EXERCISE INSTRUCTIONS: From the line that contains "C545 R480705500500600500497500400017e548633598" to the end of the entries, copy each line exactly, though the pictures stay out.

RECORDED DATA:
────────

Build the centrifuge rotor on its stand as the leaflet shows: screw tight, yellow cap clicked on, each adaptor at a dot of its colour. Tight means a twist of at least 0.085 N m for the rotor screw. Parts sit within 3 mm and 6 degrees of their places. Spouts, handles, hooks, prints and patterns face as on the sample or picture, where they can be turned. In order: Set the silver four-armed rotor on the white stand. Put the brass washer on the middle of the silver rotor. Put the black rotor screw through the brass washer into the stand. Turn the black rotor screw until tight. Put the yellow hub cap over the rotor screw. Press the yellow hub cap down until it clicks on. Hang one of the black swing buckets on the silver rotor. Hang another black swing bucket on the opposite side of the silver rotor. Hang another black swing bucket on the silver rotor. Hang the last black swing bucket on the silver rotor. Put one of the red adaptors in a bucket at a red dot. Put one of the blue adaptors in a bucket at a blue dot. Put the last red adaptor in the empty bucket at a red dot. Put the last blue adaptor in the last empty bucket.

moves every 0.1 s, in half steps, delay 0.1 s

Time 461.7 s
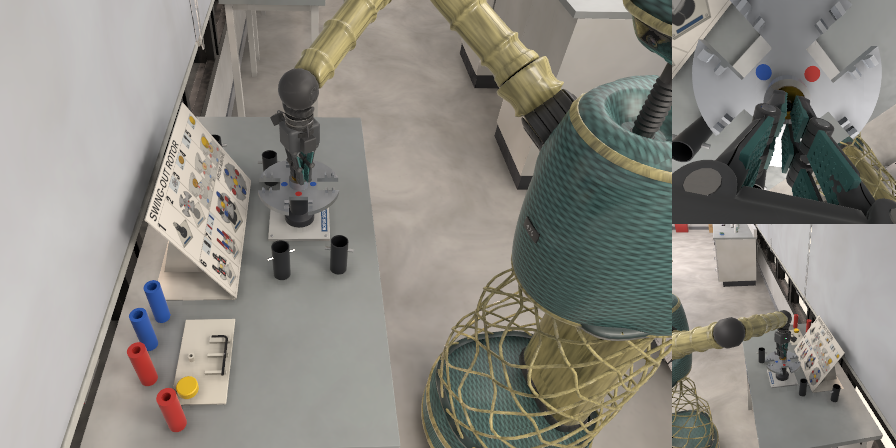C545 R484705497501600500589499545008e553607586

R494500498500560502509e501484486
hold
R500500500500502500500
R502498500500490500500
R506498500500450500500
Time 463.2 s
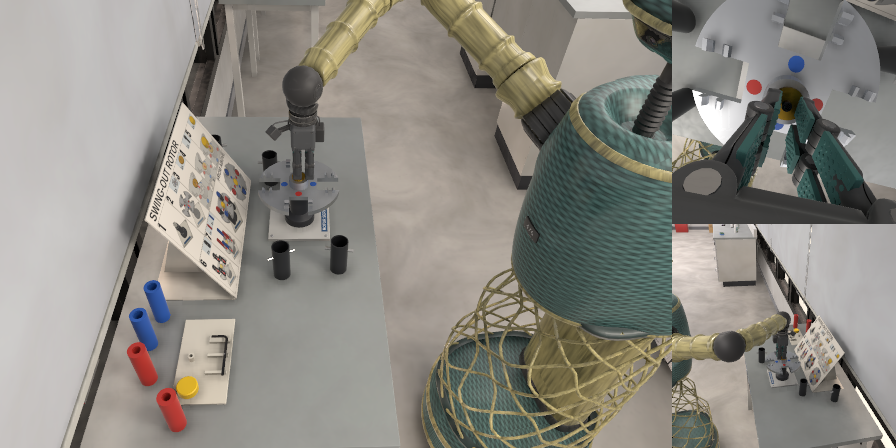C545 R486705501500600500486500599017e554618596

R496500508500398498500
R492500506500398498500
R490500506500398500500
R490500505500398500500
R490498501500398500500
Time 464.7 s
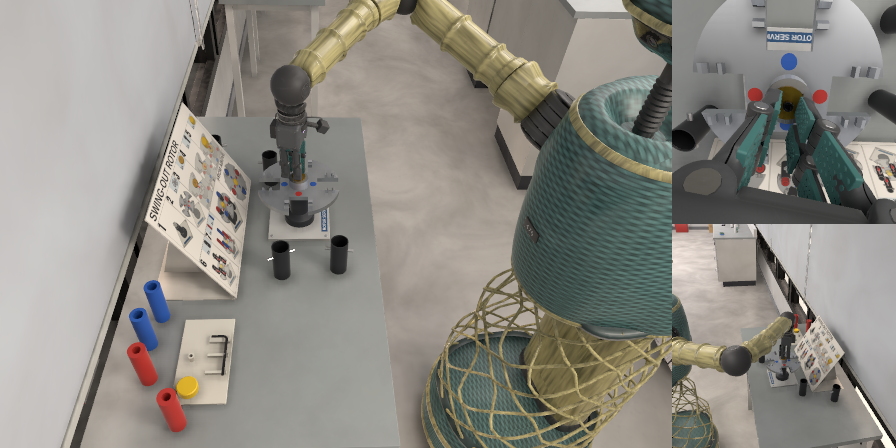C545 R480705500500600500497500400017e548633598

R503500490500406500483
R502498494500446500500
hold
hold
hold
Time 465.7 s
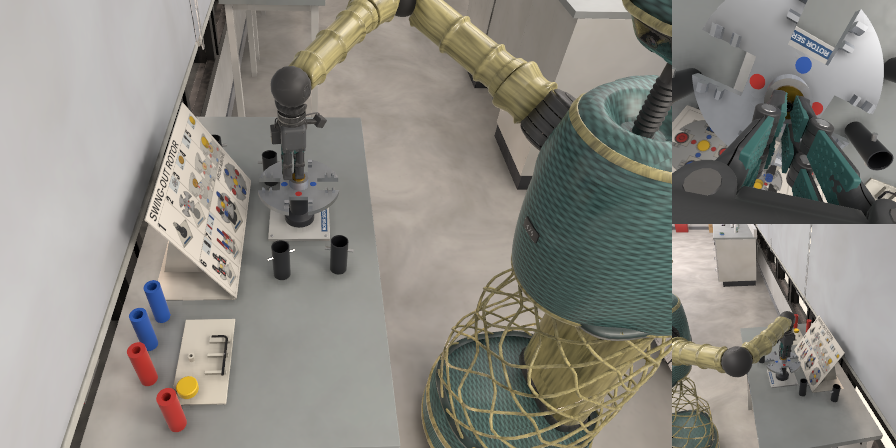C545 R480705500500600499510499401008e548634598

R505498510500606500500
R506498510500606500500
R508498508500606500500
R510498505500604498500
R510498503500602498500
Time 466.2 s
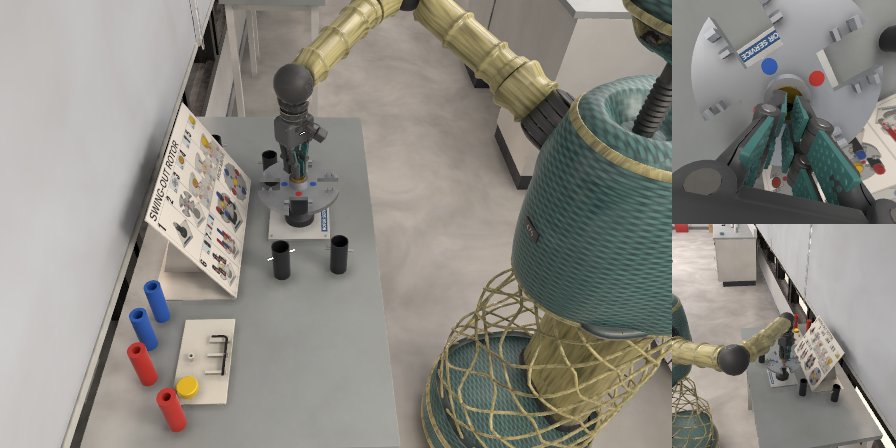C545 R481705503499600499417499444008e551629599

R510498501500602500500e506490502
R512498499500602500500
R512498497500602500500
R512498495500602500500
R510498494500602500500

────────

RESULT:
C545 R480705500500600500497500400017e548633598

R503500490500406500483
R502498494500446500500
hold
hold
hold
Time 465.7 s
C545 R480705500500600499510499401008e548634598

R505498510500606500500
R506498510500606500500
R508498508500606500500
R510498505500604498500
R510498503500602498500
Time 466.2 s
C545 R481705503499600499417499444008e551629599

R510498501500602500500e506490502
R512498499500602500500
R512498497500602500500
R512498495500602500500
R510498494500602500500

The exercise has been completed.